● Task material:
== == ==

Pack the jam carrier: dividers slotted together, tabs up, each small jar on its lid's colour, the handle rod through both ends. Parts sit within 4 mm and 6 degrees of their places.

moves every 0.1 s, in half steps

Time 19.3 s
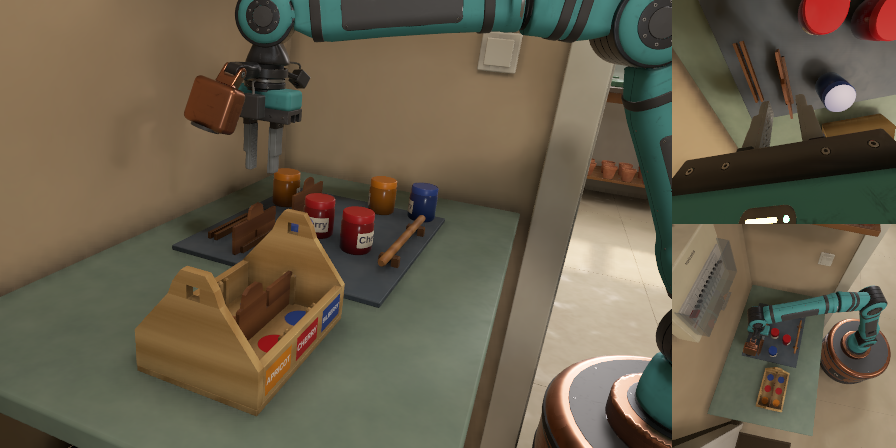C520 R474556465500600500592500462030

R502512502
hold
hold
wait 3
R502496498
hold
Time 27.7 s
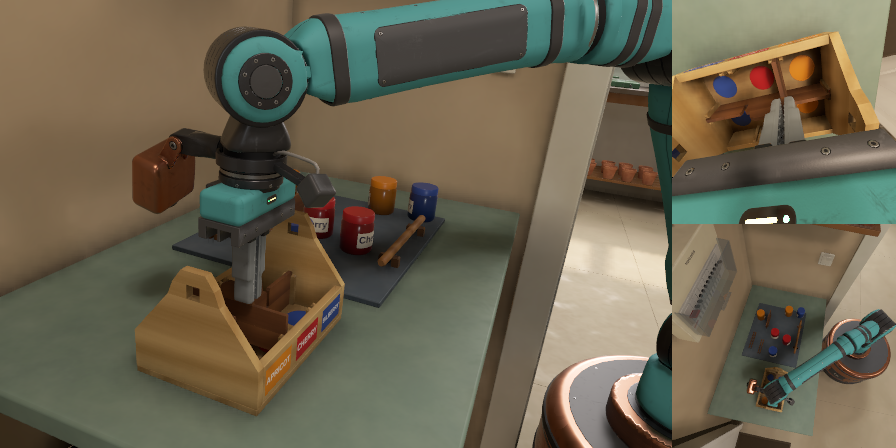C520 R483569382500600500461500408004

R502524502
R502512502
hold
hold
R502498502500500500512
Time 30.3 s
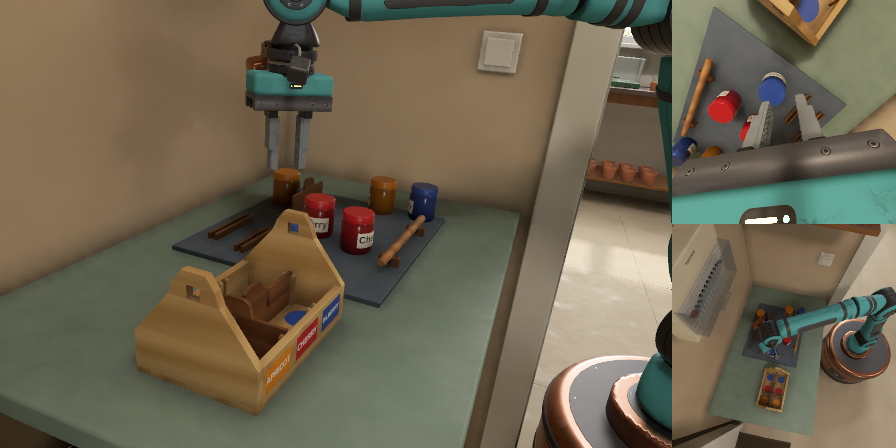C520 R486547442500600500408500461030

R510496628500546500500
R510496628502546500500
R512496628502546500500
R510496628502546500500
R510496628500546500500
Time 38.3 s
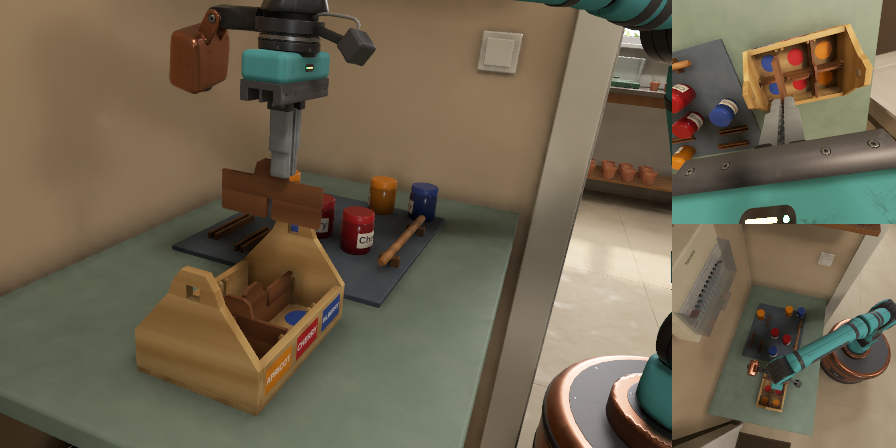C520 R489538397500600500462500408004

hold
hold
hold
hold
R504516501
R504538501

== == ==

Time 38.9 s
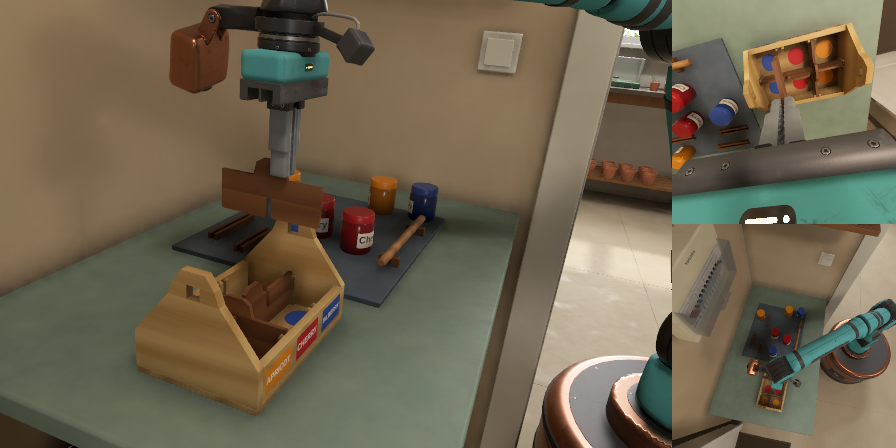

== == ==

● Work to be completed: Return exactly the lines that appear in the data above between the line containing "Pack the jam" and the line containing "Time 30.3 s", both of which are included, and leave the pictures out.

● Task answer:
Pack the jam carrier: dividers slotted together, tabs up, each small jar on its lid's colour, the handle rod through both ends. Parts sit within 4 mm and 6 degrees of their places.

moves every 0.1 s, in half steps

Time 19.3 s
C520 R474556465500600500592500462030

R502512502
hold
hold
wait 3
R502496498
hold
Time 27.7 s
C520 R483569382500600500461500408004

R502524502
R502512502
hold
hold
R502498502500500500512
Time 30.3 s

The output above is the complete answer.